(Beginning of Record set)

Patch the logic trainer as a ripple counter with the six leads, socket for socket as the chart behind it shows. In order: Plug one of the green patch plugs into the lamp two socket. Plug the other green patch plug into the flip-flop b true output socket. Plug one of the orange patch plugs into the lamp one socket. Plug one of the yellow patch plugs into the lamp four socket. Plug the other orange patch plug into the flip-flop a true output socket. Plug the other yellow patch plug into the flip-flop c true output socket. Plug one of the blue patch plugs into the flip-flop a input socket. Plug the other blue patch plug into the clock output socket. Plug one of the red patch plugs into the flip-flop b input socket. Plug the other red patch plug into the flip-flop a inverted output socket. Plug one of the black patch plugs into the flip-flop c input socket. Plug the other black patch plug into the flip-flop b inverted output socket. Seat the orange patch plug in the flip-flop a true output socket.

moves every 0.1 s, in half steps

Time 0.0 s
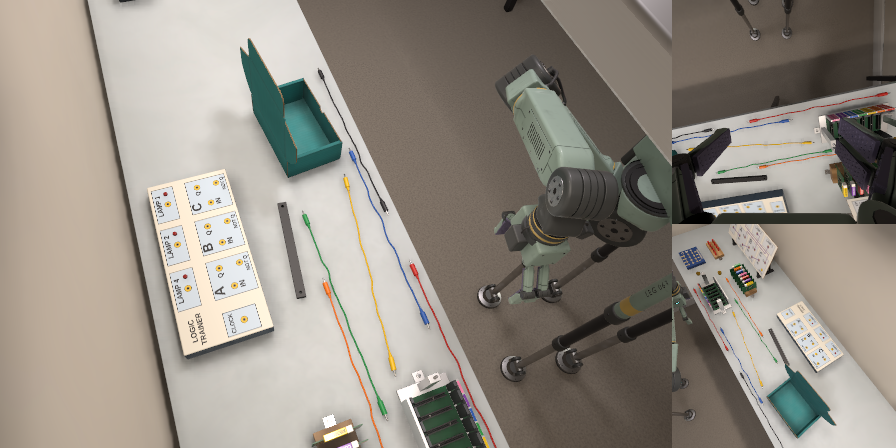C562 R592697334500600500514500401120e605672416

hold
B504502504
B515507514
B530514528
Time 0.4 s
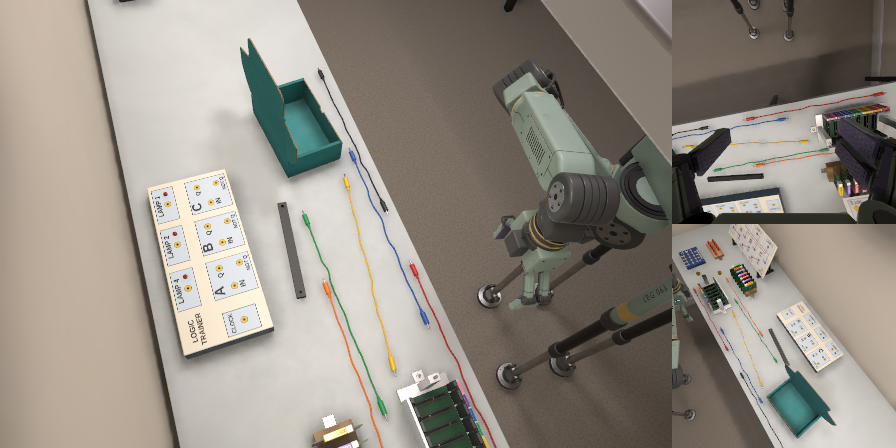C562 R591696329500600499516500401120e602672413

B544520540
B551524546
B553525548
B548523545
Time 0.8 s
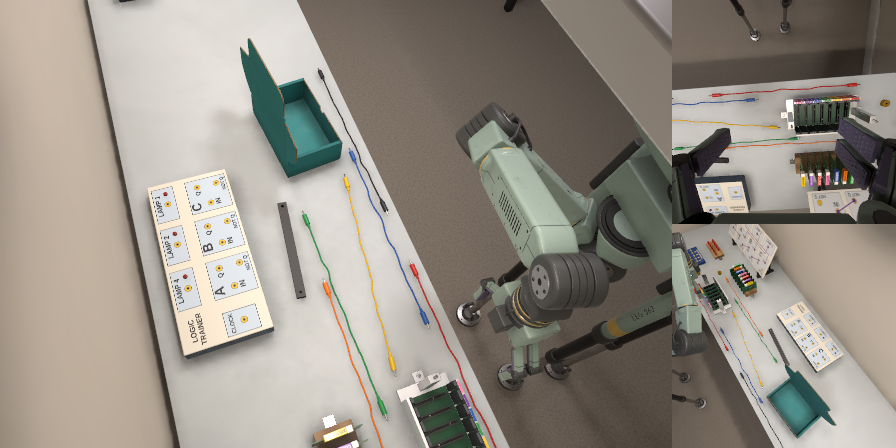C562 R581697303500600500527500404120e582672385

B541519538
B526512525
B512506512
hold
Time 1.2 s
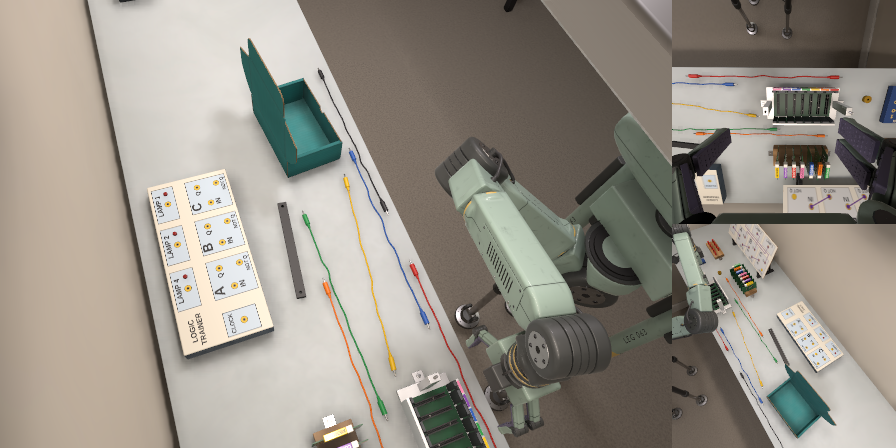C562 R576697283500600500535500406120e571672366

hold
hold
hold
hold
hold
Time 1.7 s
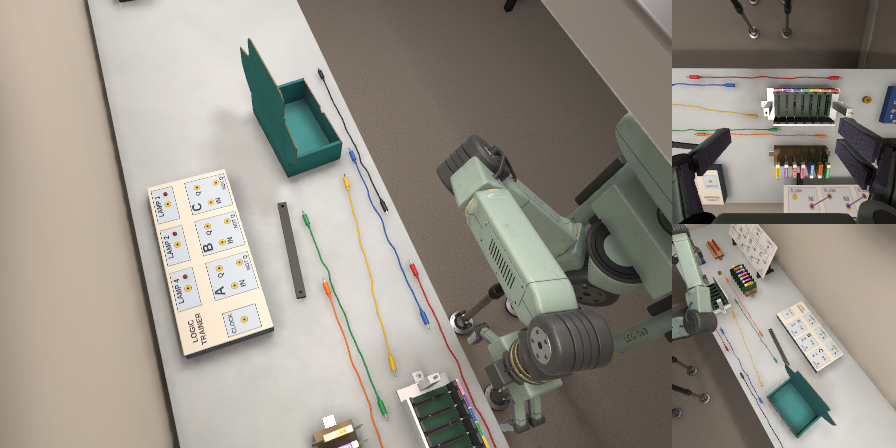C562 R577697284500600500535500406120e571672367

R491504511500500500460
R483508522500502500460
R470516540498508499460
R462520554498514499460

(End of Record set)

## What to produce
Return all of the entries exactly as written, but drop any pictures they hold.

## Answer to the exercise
Patch the logic trainer as a ripple counter with the six leads, socket for socket as the chart behind it shows. In order: Plug one of the green patch plugs into the lamp two socket. Plug the other green patch plug into the flip-flop b true output socket. Plug one of the orange patch plugs into the lamp one socket. Plug one of the yellow patch plugs into the lamp four socket. Plug the other orange patch plug into the flip-flop a true output socket. Plug the other yellow patch plug into the flip-flop c true output socket. Plug one of the blue patch plugs into the flip-flop a input socket. Plug the other blue patch plug into the clock output socket. Plug one of the red patch plugs into the flip-flop b input socket. Plug the other red patch plug into the flip-flop a inverted output socket. Plug one of the black patch plugs into the flip-flop c input socket. Plug the other black patch plug into the flip-flop b inverted output socket. Seat the orange patch plug in the flip-flop a true output socket.

moves every 0.1 s, in half steps

Time 0.0 s
C562 R592697334500600500514500401120e605672416

hold
B504502504
B515507514
B530514528
Time 0.4 s
C562 R591696329500600499516500401120e602672413

B544520540
B551524546
B553525548
B548523545
Time 0.8 s
C562 R581697303500600500527500404120e582672385

B541519538
B526512525
B512506512
hold
Time 1.2 s
C562 R576697283500600500535500406120e571672366

hold
hold
hold
hold
hold
Time 1.7 s
C562 R577697284500600500535500406120e571672367

R491504511500500500460
R483508522500502500460
R470516540498508499460
R462520554498514499460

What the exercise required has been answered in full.